BGE Landmark Embedding: A Chunking-Free Embedding Method For Retrieval Augmented Long-Context Large Language Models

Kun Luo,Zheng Liu,Shitao Xiao,Kang Liu
2024-02-18
Abstract:Large language models (LLMs) call for extension of context to handle many critical applications. However, the existing approaches are prone to expensive costs and inferior quality of context extension. In this work, we proposeExtensible Embedding, which realizes high-quality extension of LLM's context with strong flexibility and cost-effectiveness. Extensible embedding stand as an enhancement of typical token embedding, which represents the information for an extensible scope of context instead of a single token. By leveraging such compact input units of higher information density, the LLM can access to a vast scope of context even with a small context window.
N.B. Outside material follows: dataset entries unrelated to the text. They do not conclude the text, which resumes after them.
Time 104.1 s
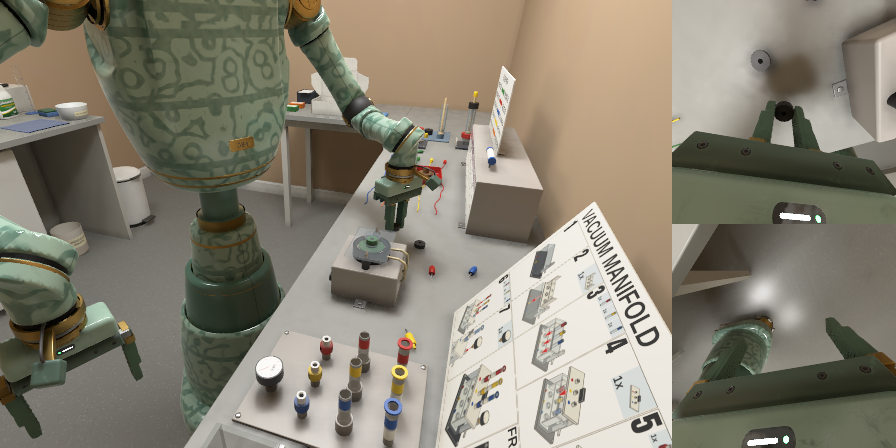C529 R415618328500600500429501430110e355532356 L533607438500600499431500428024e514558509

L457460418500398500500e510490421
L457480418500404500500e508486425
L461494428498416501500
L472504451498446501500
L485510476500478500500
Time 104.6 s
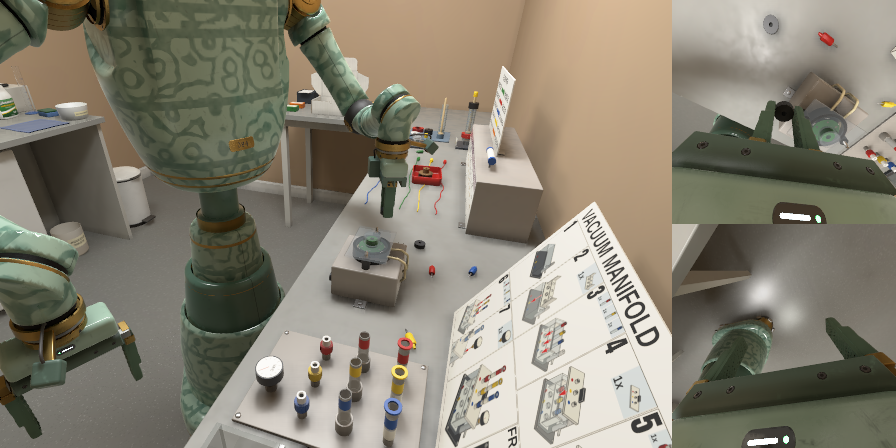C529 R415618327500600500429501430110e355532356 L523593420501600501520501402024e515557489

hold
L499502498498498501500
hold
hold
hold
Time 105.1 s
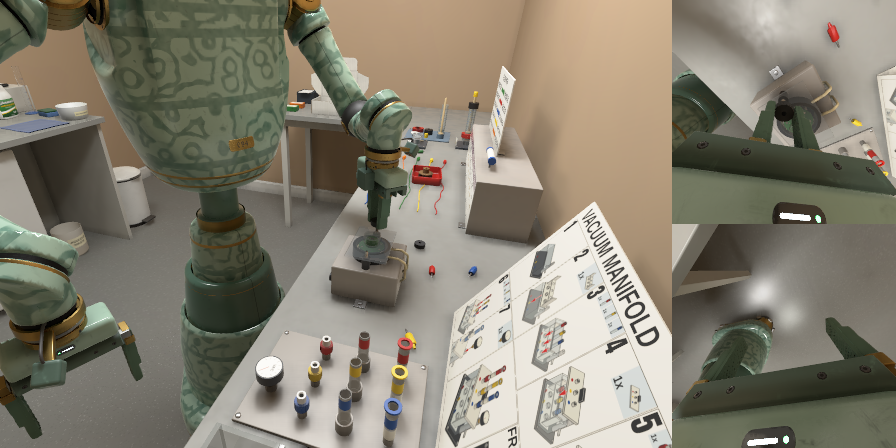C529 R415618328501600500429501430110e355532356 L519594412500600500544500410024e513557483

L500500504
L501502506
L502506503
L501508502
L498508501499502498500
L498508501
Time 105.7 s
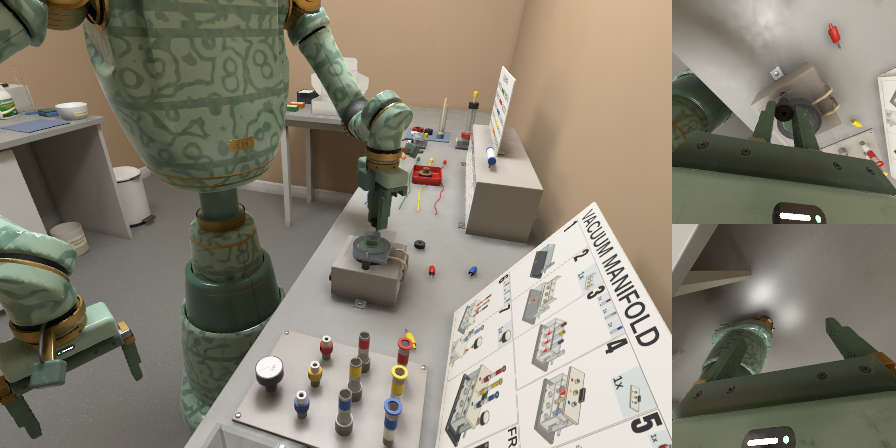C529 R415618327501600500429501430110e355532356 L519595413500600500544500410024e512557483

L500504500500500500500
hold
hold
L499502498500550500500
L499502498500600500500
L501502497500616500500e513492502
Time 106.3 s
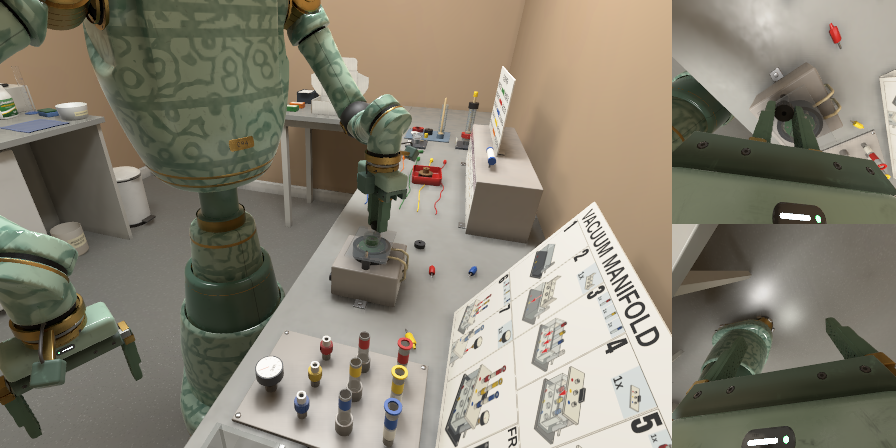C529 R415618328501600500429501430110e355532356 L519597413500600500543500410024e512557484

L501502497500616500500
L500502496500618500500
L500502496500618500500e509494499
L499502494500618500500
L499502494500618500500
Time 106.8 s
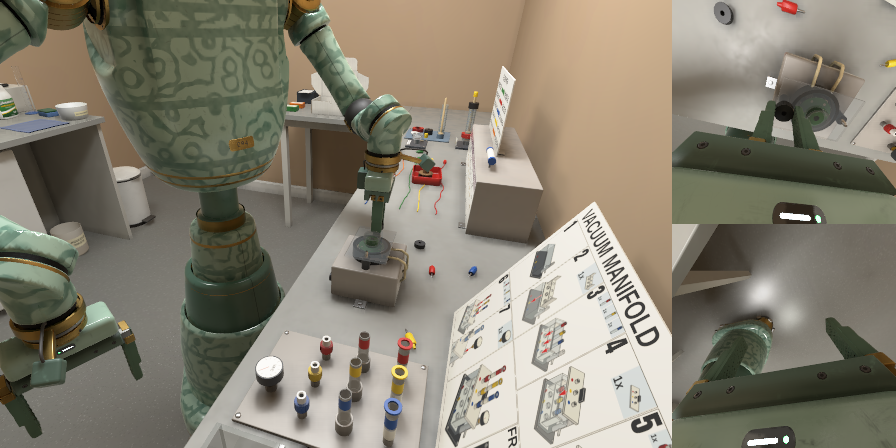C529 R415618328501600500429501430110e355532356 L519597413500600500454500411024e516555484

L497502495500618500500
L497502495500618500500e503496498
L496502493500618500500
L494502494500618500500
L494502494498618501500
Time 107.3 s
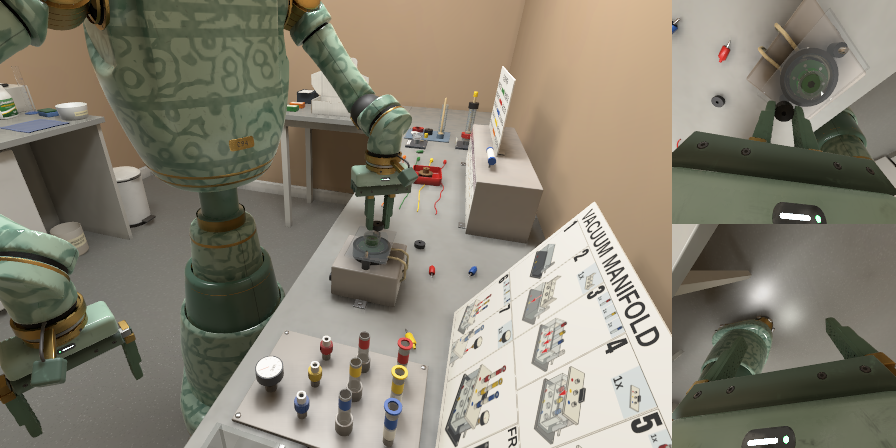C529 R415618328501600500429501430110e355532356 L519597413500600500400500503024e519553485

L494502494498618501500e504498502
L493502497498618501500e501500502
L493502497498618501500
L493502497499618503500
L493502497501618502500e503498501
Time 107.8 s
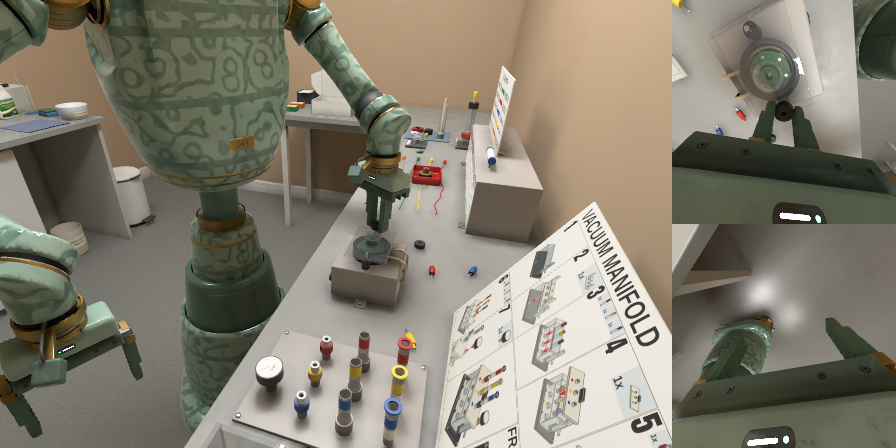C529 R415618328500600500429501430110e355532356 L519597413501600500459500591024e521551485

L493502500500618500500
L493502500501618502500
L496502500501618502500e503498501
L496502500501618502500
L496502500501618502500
Extensible embedding is systematically optimized in architecture and training method, which leads to multiple advantages. 1) High flexibility of context extension, which flexibly supports ad-hoc extension of diverse context lengths. 2) Strong sample efficiency of training, which enables the embedding model to be learned in a cost-effective way. 3) Superior compatibility with the existing LLMs, where the extensible embedding can be seamlessly introduced as a plug-in component. Comprehensive evaluations on long-context language modeling and understanding tasks verify extensible embedding as an effective, efficient, flexible, and compatible method to extend the LLM's context.
Computation and Language
What problem does this paper attempt to address?
The problem that this paper attempts to solve is that in long - context language modeling, existing retrieval - enhanced methods usually rely on chunked context, which will lead to problems such as the decline in the quality of semantic representation and incomplete retrieval of useful information. Specifically, when dealing with long texts, traditional retrieval - enhanced methods will first divide the text into multiple chunks, and then encode and retrieve each chunk. This practice is likely to break the coherence of the context and may divide continuous information into different chunks, resulting in incomplete retrieved information. To solve these problems, the paper proposes a new method - Landmark Embedding. The main features of this method include: 1. **Chunk - free architecture**: By introducing special tokens (landmarks, LMK), the coherence of the long context is maintained, thereby generating high - quality embeddings of fine - grained units (such as sentences). 2. **Position - aware objective function**: Give priority to the final boundaries of continuous information fragments, so that useful information can be comprehensively retrieved. 3. **Multi - stage learning algorithm**: Utilize different data sources and training strategies to efficiently train the Landmark Embedding model. Through these technological improvements, the paper aims to improve the retrieval - enhanced effect in long - context tasks, especially when dealing with texts that exceed the context window lengths of existing large language models (LLMs). Experimental results show that the Landmark Embedding method significantly outperforms existing retrieval - enhanced methods in a variety of long - context tasks.